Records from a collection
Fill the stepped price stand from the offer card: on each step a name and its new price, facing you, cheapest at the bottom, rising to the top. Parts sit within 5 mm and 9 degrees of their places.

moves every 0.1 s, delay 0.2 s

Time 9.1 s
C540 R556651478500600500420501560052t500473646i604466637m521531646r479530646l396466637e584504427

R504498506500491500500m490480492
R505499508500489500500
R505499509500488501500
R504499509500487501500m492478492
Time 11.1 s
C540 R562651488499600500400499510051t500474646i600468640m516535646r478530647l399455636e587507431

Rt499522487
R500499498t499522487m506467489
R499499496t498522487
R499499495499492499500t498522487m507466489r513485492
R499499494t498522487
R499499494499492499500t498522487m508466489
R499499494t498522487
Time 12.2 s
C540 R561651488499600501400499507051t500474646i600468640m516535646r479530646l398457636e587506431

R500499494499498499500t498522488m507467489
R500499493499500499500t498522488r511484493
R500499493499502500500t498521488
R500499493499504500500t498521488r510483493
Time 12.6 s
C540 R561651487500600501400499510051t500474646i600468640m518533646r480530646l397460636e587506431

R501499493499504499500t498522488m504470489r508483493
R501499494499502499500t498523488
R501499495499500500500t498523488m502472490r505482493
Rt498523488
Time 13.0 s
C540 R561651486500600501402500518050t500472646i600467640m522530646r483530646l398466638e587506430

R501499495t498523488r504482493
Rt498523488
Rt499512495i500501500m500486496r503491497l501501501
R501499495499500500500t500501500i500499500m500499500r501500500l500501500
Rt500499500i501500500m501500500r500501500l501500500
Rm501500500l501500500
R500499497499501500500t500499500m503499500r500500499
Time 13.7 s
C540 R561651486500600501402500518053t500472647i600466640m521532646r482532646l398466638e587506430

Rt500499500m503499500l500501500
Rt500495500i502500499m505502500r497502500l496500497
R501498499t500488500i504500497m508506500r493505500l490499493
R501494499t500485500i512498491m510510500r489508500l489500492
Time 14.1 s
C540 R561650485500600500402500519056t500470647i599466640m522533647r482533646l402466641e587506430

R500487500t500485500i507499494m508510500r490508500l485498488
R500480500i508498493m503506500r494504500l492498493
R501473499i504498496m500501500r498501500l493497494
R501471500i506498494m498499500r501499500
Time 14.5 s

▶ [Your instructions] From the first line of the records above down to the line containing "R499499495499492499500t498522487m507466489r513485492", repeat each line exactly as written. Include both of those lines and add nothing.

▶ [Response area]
Fill the stepped price stand from the offer card: on each step a name and its new price, facing you, cheapest at the bottom, rising to the top. Parts sit within 5 mm and 9 degrees of their places.

moves every 0.1 s, delay 0.2 s

Time 9.1 s
C540 R556651478500600500420501560052t500473646i604466637m521531646r479530646l396466637e584504427

R504498506500491500500m490480492
R505499508500489500500
R505499509500488501500
R504499509500487501500m492478492
Time 11.1 s
C540 R562651488499600500400499510051t500474646i600468640m516535646r478530647l399455636e587507431

Rt499522487
R500499498t499522487m506467489
R499499496t498522487
R499499495499492499500t498522487m507466489r513485492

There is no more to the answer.